On retourne en ville, si je puis dire, il y a toujours du monde, malgre la pluie. Le poncho est de rigueur. On visite la partie superieure au milieu des groupes et de leur guide. C´est etonnant car ils ne disent pas tous la meme chose. En fait, je crois que personne ne sait et que meme les deux trois indications sur la brochure, ne sont que pures speculations pour donner des noms aux quartiers et edifices. Ainsi le temple du soleil est rikiki, mais c´est le seul de forme arrondi. Il y a aussi des pierres energisantes qui ont ete taillees de la forme des montagnes environnantes. Le principal cadran solaire, lui fait parti de la montagne, il s´agit de la roche qui a ete directement sculptee. On est fatigue, mais j´ai envie de voir la porte du soleil, de l´autre cote de la cite par rapport au Wayna Picchu. Un autre reproche que l´on peut faire, c´est qu´il n´y a aucune indication de distance ou duree pour aller voir les sites eloignes. Ainsi on part mais on ne sait pas pour combien de temps. Anne-Laure trop fatiguee, s´arrete sur le chemin. On est toujours sous la pluie, mais un brouillard epais a tout enseveli, on ne voit plus rien. La fameuse porte ne m´ apparait que lorsque je suis le nez dessus. Il s´agit en fait d´une construction a plusieurs portes, des arcades quoi, qui marque le passage du col entre deux vallees. Du chemin qui vient de l´autre cote, arrivent les gens qui font le fameux trek, ils sont charges tres leger. Ils ont l´air heureux d´en avoir fini, moi je suis deg pour mes photos, car ils restent plantes la. De toute facon, ca n´en vaut pas la peine et on ne voit rien. Demi tour, retour au machu picchu, on profite de la proche fermeture pour s´y balader une derniere fois. Des lamas sont la pour nous dire au revoir, on quitte les lieux.

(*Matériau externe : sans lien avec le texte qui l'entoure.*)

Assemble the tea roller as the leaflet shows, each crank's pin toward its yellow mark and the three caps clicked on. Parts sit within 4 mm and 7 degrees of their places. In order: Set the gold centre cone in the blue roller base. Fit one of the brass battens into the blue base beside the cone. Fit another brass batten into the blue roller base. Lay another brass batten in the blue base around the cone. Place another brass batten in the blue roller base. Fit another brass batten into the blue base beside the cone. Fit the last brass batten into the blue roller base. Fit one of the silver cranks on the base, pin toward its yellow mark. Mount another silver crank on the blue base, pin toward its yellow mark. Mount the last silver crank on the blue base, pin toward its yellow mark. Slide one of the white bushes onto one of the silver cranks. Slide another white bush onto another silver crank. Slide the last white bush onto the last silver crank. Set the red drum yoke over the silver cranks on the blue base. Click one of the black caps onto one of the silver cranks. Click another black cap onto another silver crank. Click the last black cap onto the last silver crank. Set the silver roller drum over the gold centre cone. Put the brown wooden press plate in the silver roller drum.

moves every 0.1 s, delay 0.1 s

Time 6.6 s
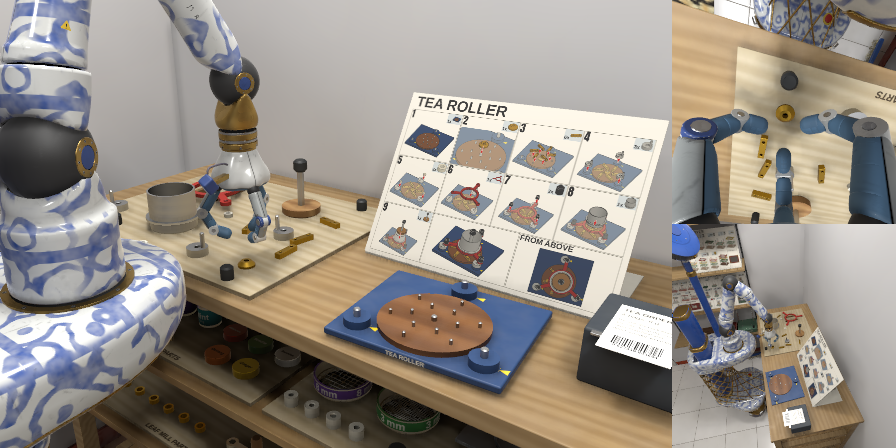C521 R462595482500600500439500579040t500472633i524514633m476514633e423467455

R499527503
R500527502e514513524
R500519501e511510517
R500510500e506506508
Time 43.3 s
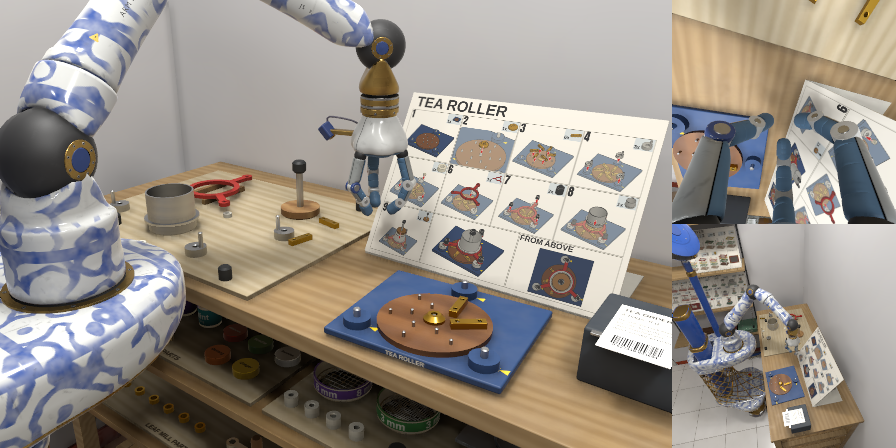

Dernier petit coup de gueule avant de partir : il est honteux qu´il n´y ait aucune toilette sur l´ensemble du site. Du coup les gens font partout. Ne vous promenez pas hors des sentiers, vous risqueriez de marcher dedans. Et le pire c´est que pour 40 dol, il faut en rajouter pour faire son petit besoin dans les sanitaires a l´entree. Le machu picchu est vraiment sympa a voir, mais le prix pratique est beaucoup trop eleve (meme pour les peruviens, c´est la moitie des etrangers), surtout vu l´infrastructure mise en place. Le site fait vrai, il est propre, mais l´impression d´ensemble laisse penser a une usine a fric.